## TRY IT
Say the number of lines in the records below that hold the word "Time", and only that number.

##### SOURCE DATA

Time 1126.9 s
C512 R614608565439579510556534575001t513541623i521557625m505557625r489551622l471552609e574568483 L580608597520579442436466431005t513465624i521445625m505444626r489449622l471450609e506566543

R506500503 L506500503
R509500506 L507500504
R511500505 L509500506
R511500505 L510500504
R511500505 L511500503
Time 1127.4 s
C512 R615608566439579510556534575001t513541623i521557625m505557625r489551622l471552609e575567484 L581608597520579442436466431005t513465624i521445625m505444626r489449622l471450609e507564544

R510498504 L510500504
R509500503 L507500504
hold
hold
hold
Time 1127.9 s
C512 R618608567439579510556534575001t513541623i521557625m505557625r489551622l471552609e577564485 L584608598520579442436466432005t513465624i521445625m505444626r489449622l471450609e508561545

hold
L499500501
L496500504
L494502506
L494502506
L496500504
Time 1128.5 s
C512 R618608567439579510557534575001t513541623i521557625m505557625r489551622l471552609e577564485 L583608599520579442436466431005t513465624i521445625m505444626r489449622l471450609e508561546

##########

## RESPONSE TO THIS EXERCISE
4